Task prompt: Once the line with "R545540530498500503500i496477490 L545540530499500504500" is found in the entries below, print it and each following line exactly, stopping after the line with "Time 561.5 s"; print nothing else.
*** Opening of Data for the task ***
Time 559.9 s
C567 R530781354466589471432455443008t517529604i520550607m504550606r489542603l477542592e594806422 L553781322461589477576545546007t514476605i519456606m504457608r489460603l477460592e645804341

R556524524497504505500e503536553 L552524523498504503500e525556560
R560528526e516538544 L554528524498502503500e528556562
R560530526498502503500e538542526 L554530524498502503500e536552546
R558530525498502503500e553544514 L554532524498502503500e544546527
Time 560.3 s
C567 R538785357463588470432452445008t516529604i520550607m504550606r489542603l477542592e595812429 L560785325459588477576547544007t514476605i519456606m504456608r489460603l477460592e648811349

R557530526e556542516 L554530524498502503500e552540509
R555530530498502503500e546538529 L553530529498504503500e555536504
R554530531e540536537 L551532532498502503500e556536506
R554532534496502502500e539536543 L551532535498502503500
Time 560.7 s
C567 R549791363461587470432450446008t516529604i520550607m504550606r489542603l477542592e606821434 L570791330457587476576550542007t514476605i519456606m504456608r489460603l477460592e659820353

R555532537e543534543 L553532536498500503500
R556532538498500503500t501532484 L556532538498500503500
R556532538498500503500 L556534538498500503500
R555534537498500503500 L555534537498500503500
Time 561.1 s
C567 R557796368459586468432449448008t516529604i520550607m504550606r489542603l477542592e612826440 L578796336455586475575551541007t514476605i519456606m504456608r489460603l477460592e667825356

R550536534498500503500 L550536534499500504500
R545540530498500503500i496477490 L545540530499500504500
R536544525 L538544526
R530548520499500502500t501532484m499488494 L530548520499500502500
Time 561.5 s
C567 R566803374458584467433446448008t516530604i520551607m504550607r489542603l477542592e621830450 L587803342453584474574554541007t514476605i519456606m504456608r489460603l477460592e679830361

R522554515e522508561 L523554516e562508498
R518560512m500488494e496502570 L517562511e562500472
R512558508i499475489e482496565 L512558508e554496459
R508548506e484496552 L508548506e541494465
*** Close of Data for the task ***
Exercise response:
R545540530498500503500i496477490 L545540530499500504500
R536544525 L538544526
R530548520499500502500t501532484m499488494 L530548520499500502500
Time 561.5 s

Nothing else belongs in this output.